Se a reconstrução do RS necessitará de uma “autoridade”, talvez, ela devesse ser implementada na forma de uma autarquia de duração temporária, integrada por representantes dos três entes federativos, para agilizar a tramitação dos recursos e serviços necessários, com ênfase na reconstrução da infraestrutura e na revivificação das atividades econômicas atingidas.

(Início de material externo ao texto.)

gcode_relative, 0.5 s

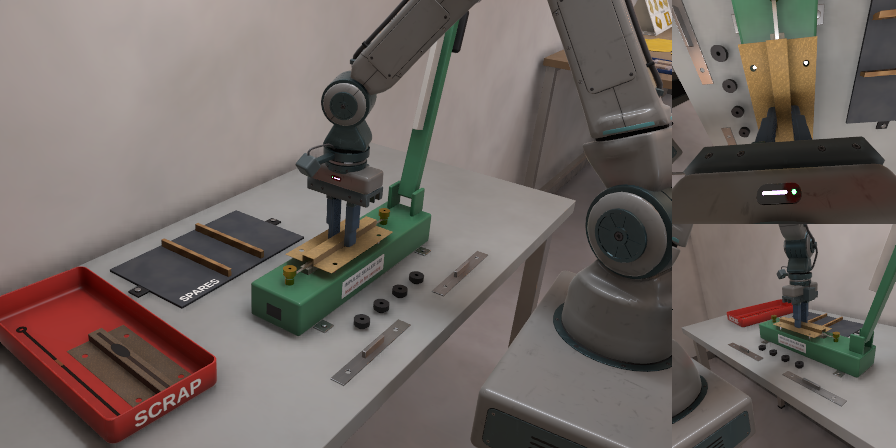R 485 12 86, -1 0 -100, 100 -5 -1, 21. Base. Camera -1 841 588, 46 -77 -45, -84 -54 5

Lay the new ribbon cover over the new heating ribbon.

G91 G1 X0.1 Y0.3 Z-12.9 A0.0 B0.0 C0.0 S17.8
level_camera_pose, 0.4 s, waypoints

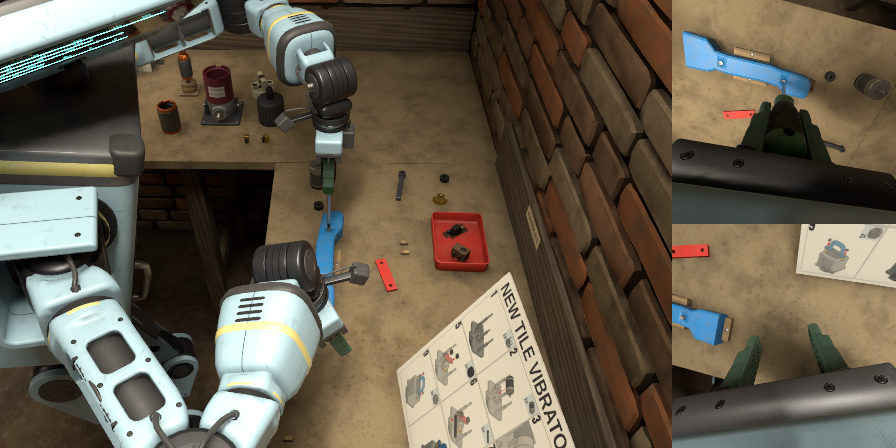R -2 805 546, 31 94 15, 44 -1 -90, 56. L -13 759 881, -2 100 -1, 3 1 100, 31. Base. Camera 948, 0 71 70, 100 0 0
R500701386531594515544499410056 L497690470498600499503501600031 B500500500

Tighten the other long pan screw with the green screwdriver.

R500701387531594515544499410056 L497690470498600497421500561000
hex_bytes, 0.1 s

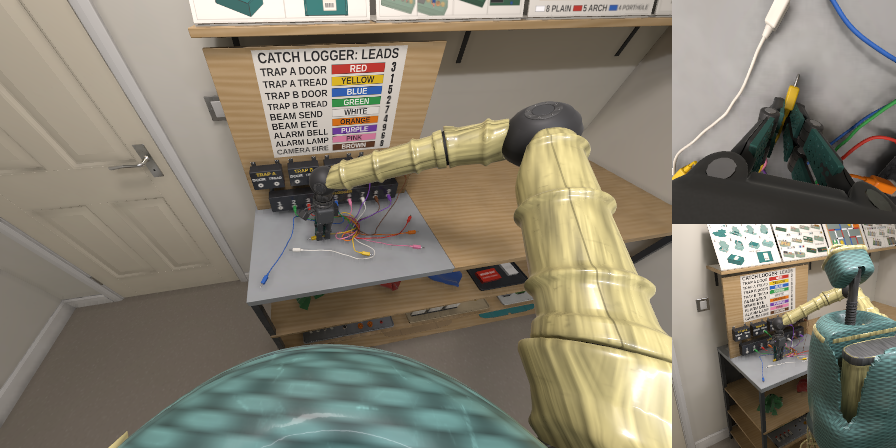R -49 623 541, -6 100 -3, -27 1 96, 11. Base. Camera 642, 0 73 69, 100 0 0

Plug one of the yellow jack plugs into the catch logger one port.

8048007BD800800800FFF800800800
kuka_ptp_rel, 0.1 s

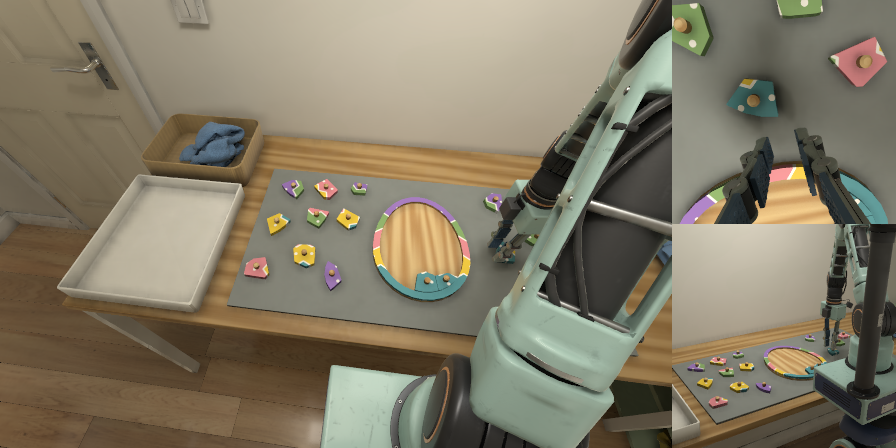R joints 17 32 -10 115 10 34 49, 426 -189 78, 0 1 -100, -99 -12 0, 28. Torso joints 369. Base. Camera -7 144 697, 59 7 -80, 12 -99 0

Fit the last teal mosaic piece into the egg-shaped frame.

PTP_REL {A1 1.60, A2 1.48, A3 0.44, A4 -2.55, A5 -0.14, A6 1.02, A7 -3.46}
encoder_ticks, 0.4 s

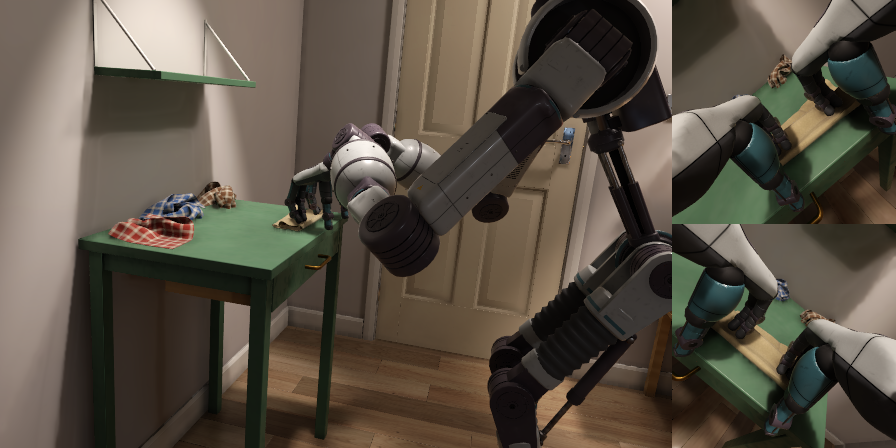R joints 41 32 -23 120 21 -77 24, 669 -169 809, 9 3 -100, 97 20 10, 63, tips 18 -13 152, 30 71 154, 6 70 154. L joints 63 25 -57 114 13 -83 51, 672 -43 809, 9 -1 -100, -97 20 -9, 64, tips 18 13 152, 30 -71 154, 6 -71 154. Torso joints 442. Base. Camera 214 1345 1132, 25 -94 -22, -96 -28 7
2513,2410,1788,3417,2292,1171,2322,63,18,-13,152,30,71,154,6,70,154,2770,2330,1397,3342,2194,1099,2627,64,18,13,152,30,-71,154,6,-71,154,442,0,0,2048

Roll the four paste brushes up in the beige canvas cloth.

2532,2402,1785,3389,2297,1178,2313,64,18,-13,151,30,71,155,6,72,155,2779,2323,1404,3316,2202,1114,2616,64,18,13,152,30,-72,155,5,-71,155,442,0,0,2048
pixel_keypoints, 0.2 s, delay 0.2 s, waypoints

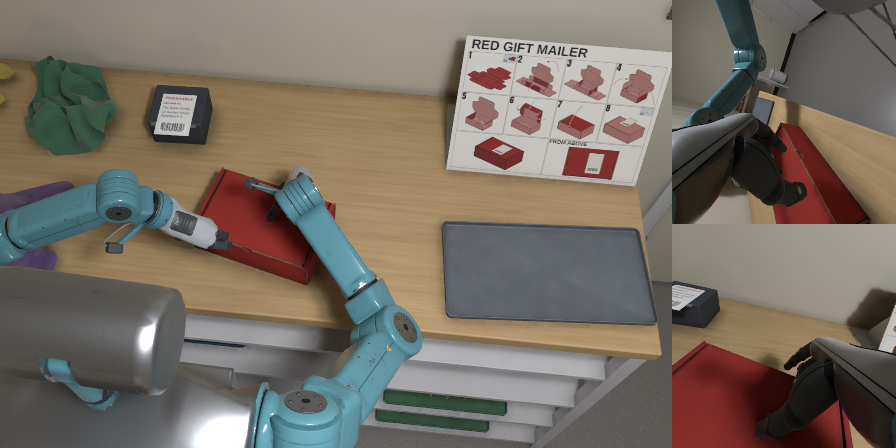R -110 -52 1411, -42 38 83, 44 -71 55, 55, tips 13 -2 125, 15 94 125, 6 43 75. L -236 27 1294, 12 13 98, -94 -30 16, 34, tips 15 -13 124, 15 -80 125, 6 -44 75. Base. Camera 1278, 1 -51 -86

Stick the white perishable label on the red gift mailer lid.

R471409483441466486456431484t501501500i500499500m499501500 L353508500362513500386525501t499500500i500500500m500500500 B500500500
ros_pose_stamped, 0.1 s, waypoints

No caso do RS, salta aos olhos que a reconstrução exigirá não só uma abordagem diferente para as finanças públicas, mas também novos parâmetros de gestão territorial que reduzam os efeitos de futuros eventos meteorológicos extremos. Neles se incluem critérios de engenharia (já conhecidos) para aumentar a permeabilidade dos solos urbanos e, em alguns casos, rurais, normas mais rigorosas para reduzir a ocupação das áreas de risco, como as planícies de inundação dos rios, e outros, sem falar na necessária fiscalização quanto ao cumprimento desses requisitos.
É evidente que tudo isso cabe às instituições públicas de Estado, em consonância com as representações da cidadania.
Esses são apenas alguns dos ensinamentos que a tragédia no RS pode oferecer, não só aos gaúchos, mas também aos brasileiros em geral, algo que parece estar incomodando alguns adeptos dos “negócios como sempre”.